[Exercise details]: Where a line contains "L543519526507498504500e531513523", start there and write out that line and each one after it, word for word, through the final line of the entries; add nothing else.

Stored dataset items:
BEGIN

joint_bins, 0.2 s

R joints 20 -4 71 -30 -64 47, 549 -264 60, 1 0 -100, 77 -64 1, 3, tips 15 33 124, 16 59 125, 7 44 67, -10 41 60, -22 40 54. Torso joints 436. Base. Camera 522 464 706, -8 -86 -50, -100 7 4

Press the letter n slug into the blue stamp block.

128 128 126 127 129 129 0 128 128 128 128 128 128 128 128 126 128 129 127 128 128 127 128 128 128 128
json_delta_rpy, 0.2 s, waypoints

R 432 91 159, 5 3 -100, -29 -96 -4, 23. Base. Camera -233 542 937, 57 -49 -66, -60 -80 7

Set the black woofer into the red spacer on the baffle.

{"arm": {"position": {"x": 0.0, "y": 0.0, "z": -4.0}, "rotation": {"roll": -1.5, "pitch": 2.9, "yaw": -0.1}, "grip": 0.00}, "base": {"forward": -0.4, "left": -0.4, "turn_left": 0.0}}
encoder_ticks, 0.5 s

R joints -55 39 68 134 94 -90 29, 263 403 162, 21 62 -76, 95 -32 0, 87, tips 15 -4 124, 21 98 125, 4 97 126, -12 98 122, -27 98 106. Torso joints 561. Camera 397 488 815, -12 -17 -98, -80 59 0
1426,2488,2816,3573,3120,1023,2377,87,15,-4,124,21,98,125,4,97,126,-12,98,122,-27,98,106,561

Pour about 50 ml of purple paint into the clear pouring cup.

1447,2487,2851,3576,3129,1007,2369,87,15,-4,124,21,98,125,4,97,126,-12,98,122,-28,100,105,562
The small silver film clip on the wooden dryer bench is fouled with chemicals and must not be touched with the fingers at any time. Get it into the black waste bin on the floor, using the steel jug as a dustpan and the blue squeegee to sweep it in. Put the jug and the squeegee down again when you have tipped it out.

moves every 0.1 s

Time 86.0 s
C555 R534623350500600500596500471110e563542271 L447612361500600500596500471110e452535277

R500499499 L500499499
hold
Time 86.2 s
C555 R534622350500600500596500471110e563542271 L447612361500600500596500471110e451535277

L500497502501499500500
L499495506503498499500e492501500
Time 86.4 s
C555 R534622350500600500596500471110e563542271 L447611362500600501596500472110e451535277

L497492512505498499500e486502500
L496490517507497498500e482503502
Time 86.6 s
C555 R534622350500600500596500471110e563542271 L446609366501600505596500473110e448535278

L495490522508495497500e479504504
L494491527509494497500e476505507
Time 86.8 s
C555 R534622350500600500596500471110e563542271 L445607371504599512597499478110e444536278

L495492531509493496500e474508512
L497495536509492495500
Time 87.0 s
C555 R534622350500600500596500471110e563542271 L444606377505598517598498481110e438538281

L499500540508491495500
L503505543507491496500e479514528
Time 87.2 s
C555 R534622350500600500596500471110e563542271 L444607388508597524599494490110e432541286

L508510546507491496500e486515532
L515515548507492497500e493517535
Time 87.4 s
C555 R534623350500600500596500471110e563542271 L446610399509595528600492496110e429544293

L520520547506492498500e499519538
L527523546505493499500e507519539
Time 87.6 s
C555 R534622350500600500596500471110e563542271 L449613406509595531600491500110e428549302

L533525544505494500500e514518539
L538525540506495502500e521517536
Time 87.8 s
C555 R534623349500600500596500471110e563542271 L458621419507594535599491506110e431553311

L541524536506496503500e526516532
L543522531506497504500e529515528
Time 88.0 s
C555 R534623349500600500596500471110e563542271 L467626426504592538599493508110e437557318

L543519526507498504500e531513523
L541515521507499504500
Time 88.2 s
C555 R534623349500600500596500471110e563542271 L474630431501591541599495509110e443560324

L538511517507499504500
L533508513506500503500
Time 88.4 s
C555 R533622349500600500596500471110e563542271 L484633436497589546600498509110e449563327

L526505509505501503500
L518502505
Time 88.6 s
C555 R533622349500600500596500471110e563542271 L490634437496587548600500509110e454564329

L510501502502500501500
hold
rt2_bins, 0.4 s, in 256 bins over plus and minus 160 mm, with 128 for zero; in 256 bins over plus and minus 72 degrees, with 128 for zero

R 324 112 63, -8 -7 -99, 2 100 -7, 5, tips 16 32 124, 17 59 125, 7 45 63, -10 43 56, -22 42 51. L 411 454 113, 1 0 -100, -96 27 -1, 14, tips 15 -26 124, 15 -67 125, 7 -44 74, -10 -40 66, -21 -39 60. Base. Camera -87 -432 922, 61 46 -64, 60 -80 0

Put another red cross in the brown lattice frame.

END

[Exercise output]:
L543519526507498504500e531513523
L541515521507499504500
Time 88.2 s
C555 R534623349500600500596500471110e563542271 L474630431501591541599495509110e443560324

L538511517507499504500
L533508513506500503500
Time 88.4 s
C555 R533622349500600500596500471110e563542271 L484633436497589546600498509110e449563327

L526505509505501503500
L518502505
Time 88.6 s
C555 R533622349500600500596500471110e563542271 L490634437496587548600500509110e454564329

L510501502502500501500
hold
rt2_bins, 0.4 s, in 256 bins over plus and minus 160 mm, with 128 for zero; in 256 bins over plus and minus 72 degrees, with 128 for zero

R 324 112 63, -8 -7 -99, 2 100 -7, 5, tips 16 32 124, 17 59 125, 7 45 63, -10 43 56, -22 42 51. L 411 454 113, 1 0 -100, -96 27 -1, 14, tips 15 -26 124, 15 -67 125, 7 -44 74, -10 -40 66, -21 -39 60. Base. Camera -87 -432 922, 61 46 -64, 60 -80 0

Put another red cross in the brown lattice frame.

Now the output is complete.